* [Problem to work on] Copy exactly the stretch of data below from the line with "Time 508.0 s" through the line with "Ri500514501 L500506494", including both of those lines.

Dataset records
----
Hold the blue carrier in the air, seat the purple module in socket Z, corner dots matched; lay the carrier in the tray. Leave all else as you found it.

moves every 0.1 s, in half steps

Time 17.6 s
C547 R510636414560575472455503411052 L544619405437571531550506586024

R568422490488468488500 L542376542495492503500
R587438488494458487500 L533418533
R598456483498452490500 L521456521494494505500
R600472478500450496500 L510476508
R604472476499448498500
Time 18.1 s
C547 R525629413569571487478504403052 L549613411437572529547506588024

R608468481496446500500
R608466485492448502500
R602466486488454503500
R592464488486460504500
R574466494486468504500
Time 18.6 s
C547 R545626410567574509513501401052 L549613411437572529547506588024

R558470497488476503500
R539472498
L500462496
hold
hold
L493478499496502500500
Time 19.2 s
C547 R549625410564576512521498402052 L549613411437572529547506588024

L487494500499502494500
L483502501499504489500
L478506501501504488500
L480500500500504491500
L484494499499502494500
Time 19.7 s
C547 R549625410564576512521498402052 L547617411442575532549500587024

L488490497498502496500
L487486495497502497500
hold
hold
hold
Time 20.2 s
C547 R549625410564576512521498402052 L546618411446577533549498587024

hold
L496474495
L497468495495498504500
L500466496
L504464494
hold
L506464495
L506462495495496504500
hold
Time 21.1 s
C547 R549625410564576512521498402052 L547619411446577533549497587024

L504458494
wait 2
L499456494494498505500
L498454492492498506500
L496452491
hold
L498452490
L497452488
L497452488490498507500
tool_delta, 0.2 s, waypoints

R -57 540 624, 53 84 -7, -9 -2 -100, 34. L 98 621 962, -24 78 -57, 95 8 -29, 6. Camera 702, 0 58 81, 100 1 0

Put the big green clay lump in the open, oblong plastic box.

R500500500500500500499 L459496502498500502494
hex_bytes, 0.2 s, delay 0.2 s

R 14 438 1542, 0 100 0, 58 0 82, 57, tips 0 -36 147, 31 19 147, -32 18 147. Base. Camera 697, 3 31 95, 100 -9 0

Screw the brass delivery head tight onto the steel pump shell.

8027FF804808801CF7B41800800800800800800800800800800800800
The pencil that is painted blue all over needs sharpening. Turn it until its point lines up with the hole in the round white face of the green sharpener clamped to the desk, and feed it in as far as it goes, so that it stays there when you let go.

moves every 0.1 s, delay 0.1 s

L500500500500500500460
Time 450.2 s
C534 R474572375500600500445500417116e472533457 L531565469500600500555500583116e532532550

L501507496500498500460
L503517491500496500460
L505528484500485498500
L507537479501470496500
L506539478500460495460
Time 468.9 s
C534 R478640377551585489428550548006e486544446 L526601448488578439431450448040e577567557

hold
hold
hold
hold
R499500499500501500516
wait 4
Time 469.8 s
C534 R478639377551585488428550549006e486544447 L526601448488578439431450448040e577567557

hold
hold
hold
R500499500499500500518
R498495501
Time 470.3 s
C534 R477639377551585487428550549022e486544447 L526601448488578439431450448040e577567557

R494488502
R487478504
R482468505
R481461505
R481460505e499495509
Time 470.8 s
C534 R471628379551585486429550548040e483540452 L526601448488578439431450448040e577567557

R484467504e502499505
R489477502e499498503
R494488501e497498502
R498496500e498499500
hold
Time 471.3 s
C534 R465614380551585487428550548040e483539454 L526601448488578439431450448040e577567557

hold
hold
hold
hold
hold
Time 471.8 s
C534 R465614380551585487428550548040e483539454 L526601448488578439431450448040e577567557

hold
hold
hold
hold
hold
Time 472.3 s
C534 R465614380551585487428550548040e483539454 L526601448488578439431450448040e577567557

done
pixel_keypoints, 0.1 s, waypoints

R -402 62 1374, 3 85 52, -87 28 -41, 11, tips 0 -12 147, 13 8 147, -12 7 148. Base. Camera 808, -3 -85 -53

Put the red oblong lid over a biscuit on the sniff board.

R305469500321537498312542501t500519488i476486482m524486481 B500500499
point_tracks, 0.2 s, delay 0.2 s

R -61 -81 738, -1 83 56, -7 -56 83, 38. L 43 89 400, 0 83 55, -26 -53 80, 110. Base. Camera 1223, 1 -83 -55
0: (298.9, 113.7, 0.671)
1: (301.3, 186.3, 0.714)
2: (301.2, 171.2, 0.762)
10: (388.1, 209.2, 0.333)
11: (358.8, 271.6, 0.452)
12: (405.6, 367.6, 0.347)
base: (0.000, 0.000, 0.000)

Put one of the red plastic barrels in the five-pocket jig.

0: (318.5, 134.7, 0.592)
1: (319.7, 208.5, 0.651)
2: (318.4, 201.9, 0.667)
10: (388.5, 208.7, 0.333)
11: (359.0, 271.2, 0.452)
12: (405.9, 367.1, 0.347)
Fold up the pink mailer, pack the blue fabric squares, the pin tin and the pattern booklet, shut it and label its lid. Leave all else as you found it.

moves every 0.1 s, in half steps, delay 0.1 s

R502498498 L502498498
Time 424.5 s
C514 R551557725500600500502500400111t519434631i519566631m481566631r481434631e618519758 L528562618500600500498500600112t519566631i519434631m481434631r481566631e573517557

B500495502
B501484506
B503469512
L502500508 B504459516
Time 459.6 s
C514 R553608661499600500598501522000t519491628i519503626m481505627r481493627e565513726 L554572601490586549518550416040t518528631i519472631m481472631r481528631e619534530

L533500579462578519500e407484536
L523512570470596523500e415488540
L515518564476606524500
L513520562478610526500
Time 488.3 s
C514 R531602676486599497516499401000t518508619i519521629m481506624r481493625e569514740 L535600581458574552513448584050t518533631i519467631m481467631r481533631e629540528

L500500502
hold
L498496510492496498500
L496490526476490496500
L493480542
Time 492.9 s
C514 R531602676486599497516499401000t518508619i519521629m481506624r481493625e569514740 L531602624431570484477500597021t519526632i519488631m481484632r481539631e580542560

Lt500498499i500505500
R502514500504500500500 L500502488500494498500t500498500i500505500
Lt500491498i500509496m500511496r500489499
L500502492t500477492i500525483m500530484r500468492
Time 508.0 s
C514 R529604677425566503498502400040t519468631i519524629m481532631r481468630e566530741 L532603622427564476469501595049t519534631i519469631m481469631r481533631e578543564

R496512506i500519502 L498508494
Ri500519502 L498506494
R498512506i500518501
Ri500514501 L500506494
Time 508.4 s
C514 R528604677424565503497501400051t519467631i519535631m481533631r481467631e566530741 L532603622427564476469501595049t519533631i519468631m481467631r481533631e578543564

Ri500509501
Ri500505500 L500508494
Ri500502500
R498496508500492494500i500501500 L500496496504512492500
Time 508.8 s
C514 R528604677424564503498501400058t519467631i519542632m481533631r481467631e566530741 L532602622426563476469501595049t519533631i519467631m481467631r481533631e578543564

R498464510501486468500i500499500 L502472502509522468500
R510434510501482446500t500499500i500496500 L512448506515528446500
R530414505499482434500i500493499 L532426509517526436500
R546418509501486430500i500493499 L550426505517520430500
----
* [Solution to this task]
Time 508.0 s
C514 R529604677425566503498502400040t519468631i519524629m481532631r481468630e566530741 L532603622427564476469501595049t519534631i519469631m481469631r481533631e578543564

R496512506i500519502 L498508494
Ri500519502 L498506494
R498512506i500518501
Ri500514501 L500506494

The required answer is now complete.